[GAP Forum] Re:Orbit Lengths

[Thomas Breuer]

Dear GAP Forum,

Thekiso Seretlo wrote

> Let V := FullRowSpace(GF(2),2)
> m1:=One(GF(2))*[[0,1,0],[1,0,0],[0,0,1]];
> m2:=One(GF(2))*[[0,1,0],[0,0,1],[1,0,0]];
> m:=Group(m1,m2);
> this is a matrix representation of $S3$ in GF(2)
> If we say
> OrbitLengths(m,V)
> we get [2,4,4,4] that is we show that  this has four orbits and of the
> lenghts given that is the conjugacy classes here. Moving to irreducible
> characters by Brauer we know that the number of orbits is four,
> my problem is how do we get the orbitlengths of the orbits of irreducible
> characters ?

The situation is that a matrix group G, say,
acts on a finite row vector space V, say,
by multiplication from the right.

In the semidirect product S of G and V defined by this action,
the orbits of G on V correspond to the conjugacy classes of S
that lie in the normal subgroup corresponding to V.

The induced action of an element g in G on the complex irreducible
characters of V, that is, on Hom(V,\C),
is just the transposed map of action of g on V.
It can be described by the left multiplication with g on column vectors.
So all one has to do for computing the orbit lengths in GAP
is to consider the group of transposed matrices.

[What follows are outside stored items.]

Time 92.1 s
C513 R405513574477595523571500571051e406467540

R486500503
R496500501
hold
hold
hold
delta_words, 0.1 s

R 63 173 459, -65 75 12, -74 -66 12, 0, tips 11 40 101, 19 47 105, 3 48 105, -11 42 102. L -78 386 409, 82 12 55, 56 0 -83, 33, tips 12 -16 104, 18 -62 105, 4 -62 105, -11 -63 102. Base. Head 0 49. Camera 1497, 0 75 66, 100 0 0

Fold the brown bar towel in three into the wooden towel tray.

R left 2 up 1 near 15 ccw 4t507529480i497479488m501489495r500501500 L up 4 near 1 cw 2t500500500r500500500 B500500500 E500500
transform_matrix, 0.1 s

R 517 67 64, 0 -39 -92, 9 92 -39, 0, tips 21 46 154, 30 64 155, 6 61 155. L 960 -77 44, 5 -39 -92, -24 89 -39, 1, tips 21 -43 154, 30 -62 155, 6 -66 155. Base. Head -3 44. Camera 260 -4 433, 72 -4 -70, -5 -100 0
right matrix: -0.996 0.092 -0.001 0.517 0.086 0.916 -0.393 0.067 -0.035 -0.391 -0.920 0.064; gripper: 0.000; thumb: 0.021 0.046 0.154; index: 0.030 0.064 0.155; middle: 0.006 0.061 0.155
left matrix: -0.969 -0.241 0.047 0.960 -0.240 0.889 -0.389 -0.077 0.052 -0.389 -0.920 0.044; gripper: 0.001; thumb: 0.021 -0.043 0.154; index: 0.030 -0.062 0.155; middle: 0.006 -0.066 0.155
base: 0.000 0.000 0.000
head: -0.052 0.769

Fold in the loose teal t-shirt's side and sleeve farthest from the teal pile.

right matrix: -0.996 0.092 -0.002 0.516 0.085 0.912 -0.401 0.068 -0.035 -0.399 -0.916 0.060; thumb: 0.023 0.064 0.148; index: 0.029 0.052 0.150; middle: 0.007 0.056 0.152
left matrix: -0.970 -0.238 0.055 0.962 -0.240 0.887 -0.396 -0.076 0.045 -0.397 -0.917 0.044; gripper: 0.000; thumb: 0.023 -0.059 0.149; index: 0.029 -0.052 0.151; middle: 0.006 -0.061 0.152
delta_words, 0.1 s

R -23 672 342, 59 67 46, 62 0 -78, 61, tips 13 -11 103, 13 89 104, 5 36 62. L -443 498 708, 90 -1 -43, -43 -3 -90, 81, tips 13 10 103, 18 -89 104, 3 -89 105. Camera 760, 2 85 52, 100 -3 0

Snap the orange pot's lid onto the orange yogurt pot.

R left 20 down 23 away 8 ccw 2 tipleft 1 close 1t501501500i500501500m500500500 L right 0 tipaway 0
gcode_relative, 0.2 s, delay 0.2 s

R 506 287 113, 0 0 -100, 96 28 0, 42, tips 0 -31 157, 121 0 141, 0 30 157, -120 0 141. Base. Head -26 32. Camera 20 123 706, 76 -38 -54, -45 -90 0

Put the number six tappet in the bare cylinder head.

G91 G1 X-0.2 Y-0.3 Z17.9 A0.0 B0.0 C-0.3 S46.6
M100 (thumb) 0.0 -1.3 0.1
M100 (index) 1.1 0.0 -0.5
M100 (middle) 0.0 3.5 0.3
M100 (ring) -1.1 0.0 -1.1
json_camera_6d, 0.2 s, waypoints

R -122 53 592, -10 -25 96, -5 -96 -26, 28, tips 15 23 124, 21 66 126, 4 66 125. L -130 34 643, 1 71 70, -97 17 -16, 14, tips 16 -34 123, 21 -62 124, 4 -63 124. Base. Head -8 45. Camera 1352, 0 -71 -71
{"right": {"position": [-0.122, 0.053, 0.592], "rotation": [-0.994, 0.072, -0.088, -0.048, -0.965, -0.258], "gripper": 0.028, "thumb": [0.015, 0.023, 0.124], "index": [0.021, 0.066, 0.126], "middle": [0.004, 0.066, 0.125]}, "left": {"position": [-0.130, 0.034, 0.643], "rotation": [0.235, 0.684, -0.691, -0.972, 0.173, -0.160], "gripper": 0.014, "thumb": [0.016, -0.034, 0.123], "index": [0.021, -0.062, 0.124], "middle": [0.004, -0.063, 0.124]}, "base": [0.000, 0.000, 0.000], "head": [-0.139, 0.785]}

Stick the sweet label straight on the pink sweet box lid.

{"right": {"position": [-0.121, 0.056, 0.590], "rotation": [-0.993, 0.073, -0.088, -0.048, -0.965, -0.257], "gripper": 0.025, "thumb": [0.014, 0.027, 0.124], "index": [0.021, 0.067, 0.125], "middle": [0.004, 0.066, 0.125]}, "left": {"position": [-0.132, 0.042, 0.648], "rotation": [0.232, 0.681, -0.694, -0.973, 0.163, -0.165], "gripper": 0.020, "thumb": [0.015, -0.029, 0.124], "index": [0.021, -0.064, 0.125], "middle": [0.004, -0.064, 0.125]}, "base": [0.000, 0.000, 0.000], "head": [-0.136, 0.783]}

Since the above example is obviously not correct
(3x3 matrices do not act on vectors of length two,
and the zero vector yields always an orbit of length one),
I show another example.

Let us consider a dihedral subgroup of order six in GL(2,3),
acting on GF(3)^2.
The two actions yield four orbits each,
but with different orbit lengths.

    gap> gens:= Z(3)^0 * [ [ [ 0, 1 ], [ -1, -1 ] ],
    >                      [ [ 0, 1 ], [ 1, 0 ] ] ];;
    gap> OrbitLengths( Group( gens ), GF(3)^2 );
    [ 1, 3, 3, 2 ]
    gap> OrbitLengths( Group( List( gens, TransposedMat ) ), GF(3)^2 );
    [ 1, 6, 1, 1 ]

All the best,
Thomas